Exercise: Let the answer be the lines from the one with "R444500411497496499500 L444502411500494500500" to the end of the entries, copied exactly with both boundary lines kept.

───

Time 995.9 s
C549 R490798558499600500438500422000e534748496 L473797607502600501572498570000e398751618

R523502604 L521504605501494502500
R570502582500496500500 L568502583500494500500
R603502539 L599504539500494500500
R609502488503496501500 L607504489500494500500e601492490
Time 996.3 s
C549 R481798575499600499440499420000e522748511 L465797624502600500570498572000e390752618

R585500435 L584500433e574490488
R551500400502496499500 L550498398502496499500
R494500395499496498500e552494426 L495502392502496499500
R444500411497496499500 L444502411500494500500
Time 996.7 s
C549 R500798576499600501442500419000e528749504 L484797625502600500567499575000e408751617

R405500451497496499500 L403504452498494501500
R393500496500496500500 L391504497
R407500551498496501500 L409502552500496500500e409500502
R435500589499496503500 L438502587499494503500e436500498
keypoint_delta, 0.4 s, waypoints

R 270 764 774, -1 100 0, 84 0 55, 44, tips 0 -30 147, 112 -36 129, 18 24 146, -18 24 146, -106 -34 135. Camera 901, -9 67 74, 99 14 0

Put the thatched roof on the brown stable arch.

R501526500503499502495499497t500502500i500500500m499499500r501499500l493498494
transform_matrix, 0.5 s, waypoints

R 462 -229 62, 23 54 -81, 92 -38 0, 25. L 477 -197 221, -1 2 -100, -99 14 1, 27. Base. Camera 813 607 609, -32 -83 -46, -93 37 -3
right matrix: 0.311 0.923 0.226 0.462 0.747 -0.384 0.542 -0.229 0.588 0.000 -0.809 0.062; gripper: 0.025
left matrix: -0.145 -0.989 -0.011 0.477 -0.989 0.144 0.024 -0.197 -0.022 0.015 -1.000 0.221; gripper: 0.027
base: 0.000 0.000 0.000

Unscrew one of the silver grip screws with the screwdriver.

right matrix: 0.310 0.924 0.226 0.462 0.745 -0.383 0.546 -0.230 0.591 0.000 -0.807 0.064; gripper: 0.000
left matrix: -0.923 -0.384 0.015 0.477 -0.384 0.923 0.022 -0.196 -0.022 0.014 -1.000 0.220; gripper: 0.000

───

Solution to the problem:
R444500411497496499500 L444502411500494500500
Time 996.7 s
C549 R500798576499600501442500419000e528749504 L484797625502600500567499575000e408751617

R405500451497496499500 L403504452498494501500
R393500496500496500500 L391504497
R407500551498496501500 L409502552500496500500e409500502
R435500589499496503500 L438502587499494503500e436500498
keypoint_delta, 0.4 s, waypoints

R 270 764 774, -1 100 0, 84 0 55, 44, tips 0 -30 147, 112 -36 129, 18 24 146, -18 24 146, -106 -34 135. Camera 901, -9 67 74, 99 14 0

Put the thatched roof on the brown stable arch.

R501526500503499502495499497t500502500i500500500m499499500r501499500l493498494
transform_matrix, 0.5 s, waypoints

R 462 -229 62, 23 54 -81, 92 -38 0, 25. L 477 -197 221, -1 2 -100, -99 14 1, 27. Base. Camera 813 607 609, -32 -83 -46, -93 37 -3
right matrix: 0.311 0.923 0.226 0.462 0.747 -0.384 0.542 -0.229 0.588 0.000 -0.809 0.062; gripper: 0.025
left matrix: -0.145 -0.989 -0.011 0.477 -0.989 0.144 0.024 -0.197 -0.022 0.015 -1.000 0.221; gripper: 0.027
base: 0.000 0.000 0.000

Unscrew one of the silver grip screws with the screwdriver.

right matrix: 0.310 0.924 0.226 0.462 0.745 -0.383 0.546 -0.230 0.591 0.000 -0.807 0.064; gripper: 0.000
left matrix: -0.923 -0.384 0.015 0.477 -0.384 0.923 0.022 -0.196 -0.022 0.014 -1.000 0.220; gripper: 0.000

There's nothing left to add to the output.